Perryman won six trophies: two Uefa Cups, two FA Cups and two League Cups. The one that stands out for him is the 1981 FA Cup. He won three of those cups early in his career, then went eight years without success, during which Spurs suffered the ignominy of relegation and a year in the second tier in 1977-78.
Lifting the 1981 FA Cup ushered in another era of success. Spurs beat Manchester City 3-2, with Ricky Villa weaving his way through the opposition defence to score one of the great Cup final goals.
Although foreigners have comprehensively outnumbered Englishmen in the Premier League for decades now, the signing of Villa and Ossie Ardiles after Argentina won the 1978 World Cup caused a sensation.
And Perryman, despite talking regularly with then-manager Keith Burkinshaw, knew nothing about it. He read the news one morning at home on the back page of his newspaper.
"I spent the next five hours on the phone doing interviews," says Perryman.
Today's Tottenham team are derided for their lack of trophies, although the club's revenue and wage bill are significantly less than their Big Six rivals, and Perryman says Spurs are punching above their weight just to consistently qualify for the Champions League.
He is hopeful that the new 62,000-capacity North London stadium, which replaced the 118-year-old White Hart Lane and hosted its first Premier League game on Thursday, will help the club better compete against their bigger-budget opponents.
He says there are other measures of success beyond trophies, such as developing home-grown players, with Harry Kane the best example.
Tottenham chairman Daniel Levy is sometimes criticised for his unwillingness to spend money on players but Perryman says: "I don't think Mr Levy is doing a lot wrong."

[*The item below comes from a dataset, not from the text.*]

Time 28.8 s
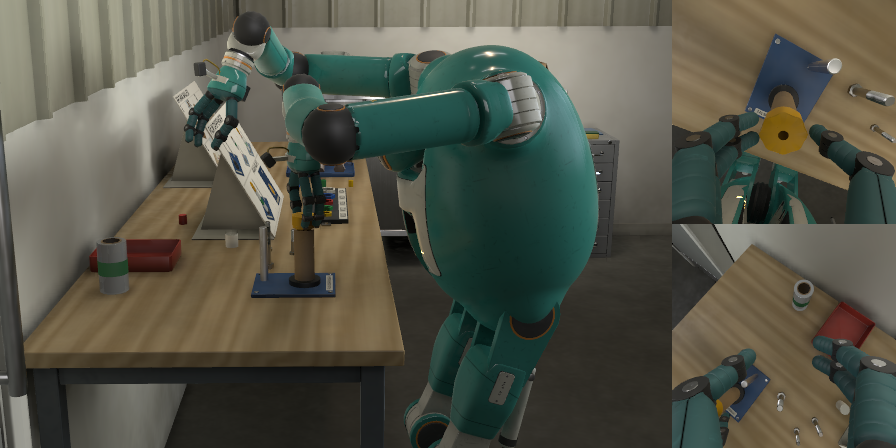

Asked which of his team-mates he rated most highly, Perryman picked goalkeeper Pat Jennings — "one of the nicest men you will ever meet" — tough Scotsman Dave Mackay, Hoddle and Ardiles with their contrasting long and short passing games in midfield, and prolific striker Jimmy Greaves, whose 357 goals remain easily the most in English top flight history.
Perryman identified two Manchester United players from different eras as his toughest opponents: George Best and Bryan Robson.